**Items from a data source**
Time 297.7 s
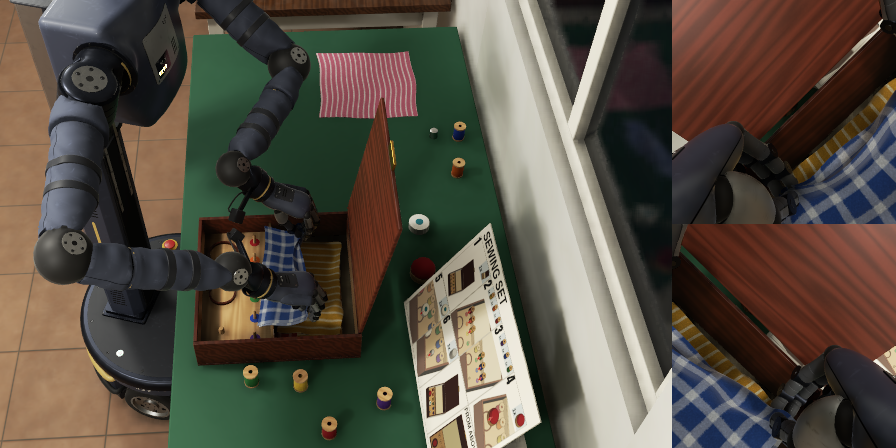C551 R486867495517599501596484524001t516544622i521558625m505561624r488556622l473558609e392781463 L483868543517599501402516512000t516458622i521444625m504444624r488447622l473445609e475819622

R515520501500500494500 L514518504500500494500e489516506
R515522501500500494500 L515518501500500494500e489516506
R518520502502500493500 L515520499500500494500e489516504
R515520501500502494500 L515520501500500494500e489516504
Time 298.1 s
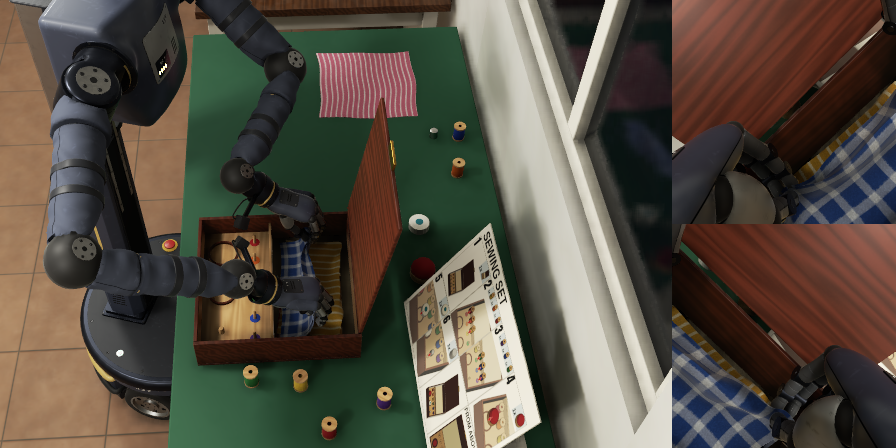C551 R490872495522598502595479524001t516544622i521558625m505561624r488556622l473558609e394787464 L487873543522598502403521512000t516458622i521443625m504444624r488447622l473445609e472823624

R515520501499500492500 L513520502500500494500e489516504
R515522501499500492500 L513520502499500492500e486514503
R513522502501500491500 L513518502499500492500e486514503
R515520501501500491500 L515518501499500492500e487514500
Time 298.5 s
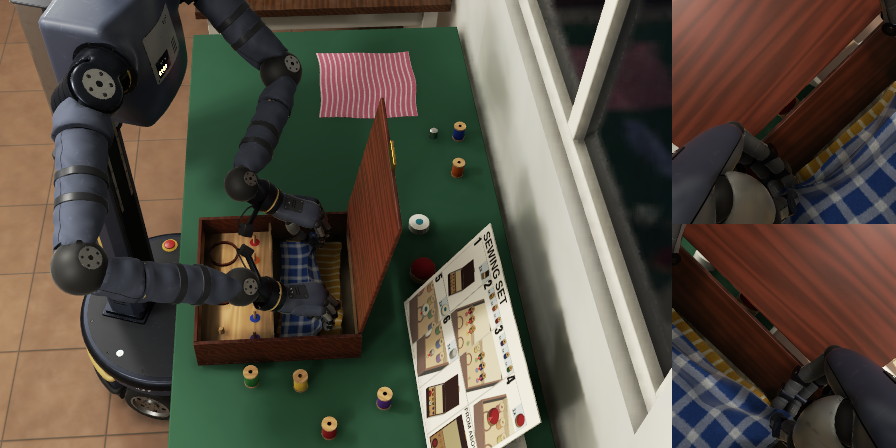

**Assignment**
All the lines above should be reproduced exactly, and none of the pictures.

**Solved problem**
Time 297.7 s
C551 R486867495517599501596484524001t516544622i521558625m505561624r488556622l473558609e392781463 L483868543517599501402516512000t516458622i521444625m504444624r488447622l473445609e475819622

R515520501500500494500 L514518504500500494500e489516506
R515522501500500494500 L515518501500500494500e489516506
R518520502502500493500 L515520499500500494500e489516504
R515520501500502494500 L515520501500500494500e489516504
Time 298.1 s
C551 R490872495522598502595479524001t516544622i521558625m505561624r488556622l473558609e394787464 L487873543522598502403521512000t516458622i521443625m504444624r488447622l473445609e472823624

R515520501499500492500 L513520502500500494500e489516504
R515522501499500492500 L513520502499500492500e486514503
R513522502501500491500 L513518502499500492500e486514503
R515520501501500491500 L515518501499500492500e487514500
Time 298.5 s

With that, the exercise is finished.